I ran into this problem (or at least a related problem) a lot during the later levels. A lot of the kanji there rely on the mnemonics of kanji thought dozens of levels ago, but do not link to these mnemonics in any way. I guess this is a direct consequence of the seemingly arbitrary choice to not allow using kanji as components of other kanji. Which is doubly weird because as @Inserio noted all the connections are id based, so you could just mix and match ids in the same data structure if you put a bit of effort into updating the code using these values.
A less nice, lower effort solution would be to just include a hyperlink in the note section of these kanji radicals, because any information or link is better than the current “you should already know this because you reviewed this a couple times two years ago”
Hey! I made a request for this to pass on to engineering. I know that’s probably not the answer you want.
As other people mentioned (and probably articulate better me) it is a matter of the data modeling and order. For 京, The kanji is made up of lid + mouth + small. The radical is made up of the kanji.
So in the system, 京 radical is not found in the kanji.
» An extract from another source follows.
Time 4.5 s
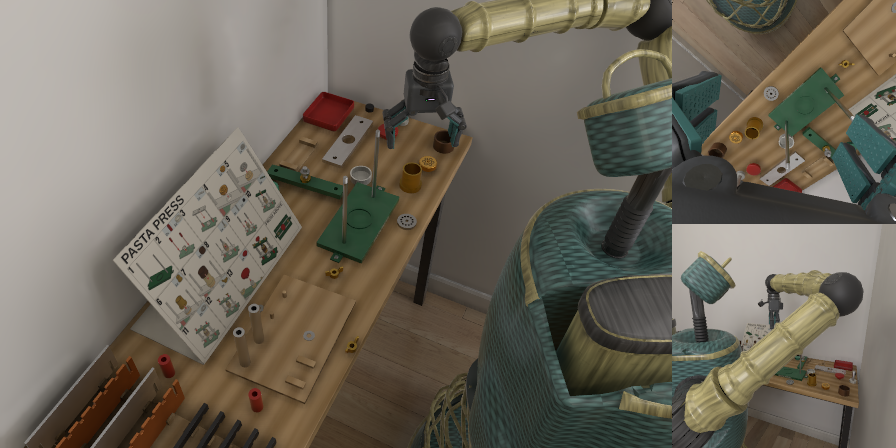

Lid, mouth, and small are.
All that said, that doesn’t mean it can’t be in that list. It is more convenient for reference purposes to have it there. It’s a valid suggestion, and if implemented I’d make use of it myself!
You wouldn’t really have to store any of this in the database, you could pre-bake this and store it straight into the code or calculate it on startup, it’s just a dictionary with a few thousand entries. If you really want to make it dynamic, just add a new table somewhere and store it there, but frankly I wouldn’t do that myself. It’s completely static data that’s updated maybe every other month when the team decides to make content changes, so just restart the program when it happens.
For reference I have a very dirty python script that takes the WaniKani kanji data, cross-references it with kanjidic, a custom “synonym” list containing ~2000 entries and keisei data (to find phonetic siblings recursively), loads my own additional kanji and vocab, adds furigana and then dumps all that into an sqlite Anki deck. It runs in 1.2s on my rather outdated computer.
WK’s dataset is really not significant. The missing (and removed) features are missing because the team doesn’t want to implement them, not because it’s a huge technical undertaking.